I have a Deaf accent. Think Marlee Matlin or Heather Whitestone …LOL I remember VIVIDLY when she was crowned Miss America, I went to school the next day, and everyone was all " Hey About, Miss America talks just like you do!"
Oh, hell yes. I took voice lessons to get rid of my Southern accent. Could not ditch it fast enough.
As a consequence I sound like anybody I talk to for more than 10 minutes. My current accent is standard American crossed with Australian, and Australian is winning.
I have a broad regional accent of the general Pennsylvania-Maryland-Northern Virginia “mid-Atlantic” variety and I don’t mind that.

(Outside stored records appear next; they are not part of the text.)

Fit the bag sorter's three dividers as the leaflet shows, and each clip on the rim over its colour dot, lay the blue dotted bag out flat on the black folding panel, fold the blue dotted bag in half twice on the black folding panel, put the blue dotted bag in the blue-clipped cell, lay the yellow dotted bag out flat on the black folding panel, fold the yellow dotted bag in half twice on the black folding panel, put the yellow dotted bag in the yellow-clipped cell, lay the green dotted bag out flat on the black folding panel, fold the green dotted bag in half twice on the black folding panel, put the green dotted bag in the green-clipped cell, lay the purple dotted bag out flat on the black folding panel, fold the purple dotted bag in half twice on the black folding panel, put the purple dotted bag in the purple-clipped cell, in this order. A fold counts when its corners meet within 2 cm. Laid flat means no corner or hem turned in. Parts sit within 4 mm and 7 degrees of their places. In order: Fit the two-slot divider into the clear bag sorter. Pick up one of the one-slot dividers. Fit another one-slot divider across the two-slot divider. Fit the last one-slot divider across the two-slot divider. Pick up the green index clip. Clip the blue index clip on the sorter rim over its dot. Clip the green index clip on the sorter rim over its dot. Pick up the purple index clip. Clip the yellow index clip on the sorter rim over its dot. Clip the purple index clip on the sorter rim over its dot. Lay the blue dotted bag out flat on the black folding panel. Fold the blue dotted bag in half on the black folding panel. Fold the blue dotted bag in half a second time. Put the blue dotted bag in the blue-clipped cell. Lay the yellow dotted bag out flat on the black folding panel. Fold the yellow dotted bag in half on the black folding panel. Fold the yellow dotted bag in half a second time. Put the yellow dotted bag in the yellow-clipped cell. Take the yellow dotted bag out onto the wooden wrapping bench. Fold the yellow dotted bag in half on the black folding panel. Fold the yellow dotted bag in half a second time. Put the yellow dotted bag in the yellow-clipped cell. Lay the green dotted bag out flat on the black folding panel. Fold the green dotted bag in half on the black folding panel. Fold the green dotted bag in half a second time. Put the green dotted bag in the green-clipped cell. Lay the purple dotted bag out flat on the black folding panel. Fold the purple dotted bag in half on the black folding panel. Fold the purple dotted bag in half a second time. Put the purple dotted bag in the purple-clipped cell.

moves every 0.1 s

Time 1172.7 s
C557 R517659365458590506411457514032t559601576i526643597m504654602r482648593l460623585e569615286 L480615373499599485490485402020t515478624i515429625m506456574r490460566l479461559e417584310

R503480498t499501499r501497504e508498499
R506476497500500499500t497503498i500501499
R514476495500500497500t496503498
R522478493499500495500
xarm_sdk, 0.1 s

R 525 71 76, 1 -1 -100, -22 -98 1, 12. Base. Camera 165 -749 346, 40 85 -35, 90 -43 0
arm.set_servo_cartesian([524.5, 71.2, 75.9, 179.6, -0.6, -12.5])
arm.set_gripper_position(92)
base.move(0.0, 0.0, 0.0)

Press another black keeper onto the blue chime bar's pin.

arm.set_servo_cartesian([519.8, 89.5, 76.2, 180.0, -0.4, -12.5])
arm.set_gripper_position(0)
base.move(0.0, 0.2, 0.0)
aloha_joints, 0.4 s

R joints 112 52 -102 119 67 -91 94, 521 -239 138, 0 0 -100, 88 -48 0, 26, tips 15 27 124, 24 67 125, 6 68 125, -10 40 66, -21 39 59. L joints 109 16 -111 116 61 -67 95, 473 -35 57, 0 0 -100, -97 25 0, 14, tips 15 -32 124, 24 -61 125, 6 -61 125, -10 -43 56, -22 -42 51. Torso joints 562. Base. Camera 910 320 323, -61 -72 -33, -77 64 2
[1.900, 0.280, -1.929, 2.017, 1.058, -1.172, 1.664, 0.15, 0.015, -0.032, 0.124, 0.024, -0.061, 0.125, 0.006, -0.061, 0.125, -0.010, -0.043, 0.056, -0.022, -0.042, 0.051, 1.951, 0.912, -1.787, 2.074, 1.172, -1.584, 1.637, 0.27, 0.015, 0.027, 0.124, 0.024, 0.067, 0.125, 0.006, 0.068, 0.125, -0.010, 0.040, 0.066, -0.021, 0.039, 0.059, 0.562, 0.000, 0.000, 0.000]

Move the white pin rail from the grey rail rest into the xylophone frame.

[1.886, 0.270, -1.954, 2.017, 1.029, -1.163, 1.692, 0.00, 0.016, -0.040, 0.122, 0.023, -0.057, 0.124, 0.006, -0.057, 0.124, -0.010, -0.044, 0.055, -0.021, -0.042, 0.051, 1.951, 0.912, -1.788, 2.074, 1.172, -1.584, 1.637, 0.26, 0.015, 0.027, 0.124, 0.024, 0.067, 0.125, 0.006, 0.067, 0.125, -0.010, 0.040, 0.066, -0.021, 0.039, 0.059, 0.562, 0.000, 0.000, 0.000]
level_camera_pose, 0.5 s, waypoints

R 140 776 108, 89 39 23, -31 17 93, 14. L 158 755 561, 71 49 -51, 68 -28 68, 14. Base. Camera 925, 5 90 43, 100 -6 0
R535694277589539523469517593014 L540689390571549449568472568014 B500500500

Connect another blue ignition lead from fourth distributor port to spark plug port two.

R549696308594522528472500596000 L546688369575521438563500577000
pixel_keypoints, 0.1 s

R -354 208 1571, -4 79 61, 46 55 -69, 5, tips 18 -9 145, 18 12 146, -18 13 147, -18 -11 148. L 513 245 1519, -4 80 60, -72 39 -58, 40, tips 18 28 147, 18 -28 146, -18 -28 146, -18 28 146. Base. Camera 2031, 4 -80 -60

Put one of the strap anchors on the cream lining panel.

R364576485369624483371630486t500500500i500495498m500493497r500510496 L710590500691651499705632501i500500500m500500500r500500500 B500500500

I do, however, disavow anything remotely like a Pittsburgh accent or the local patois known as Pittsburghese. It sounds even more uneducated, grating, obnoxious and declasse than the deepest, darkest southern accent ever could. When I hear little signs of it creeping in (typically when I spend too much time around people who have it) I work diligently to train it right back out. No thank you.
Good point; I also ditched some of the more regional dialect as well. However, not only did I hold onto saying “soda” when moving into a heavily “pop” region, I also got my husband to start preferentially saying it as well.
I haven’t disavowed anything. I grew up in Indiana, and for most of my life I sounded like a midwesterner. After moving to North Carolina, I started to edge a bit into Southern.
Now I live in Maryland, and I’ve reverted to midwest. NC was fun, for lots of wrong and right reasons.
I’m originally from Birmingham (the British one) which, in most polls on the subject, is generally voted the least attractive accent in the UK and although my accent was never strong, I have made some effort to move as far away from it as I can. So I’m now sort of blandly RP with the odd Brummie word thrown in.
If you want to know what the Brummie (Birmingham) accent is, listen to Ozzie Osbourne.
I lived in greater NYC for a long time (transplanted Iowan, accent mostly intact but with the edges worn smooth.) As a result, I notice NYC accents. It’s my observation, FWIW, that fewer New Yorkers lose their accents in the process of education or social mobility.
Especially among scholars, activists, and people in arts and letters, those diphthongs, adenoids and inflections seem to carry the authenticity and intensity that we associate with New Yorkers. Watch BookTV on C SPAN, or listen to NPR sometime, and you’ll hear more New York voices than any other identifiable regional speech. It’s become the sound of American intellect.
I see no reason to get rid of my southern accent. If someone else is stupid enough to assume I’m uneducated because I have a bit of a twang, that’s their problem.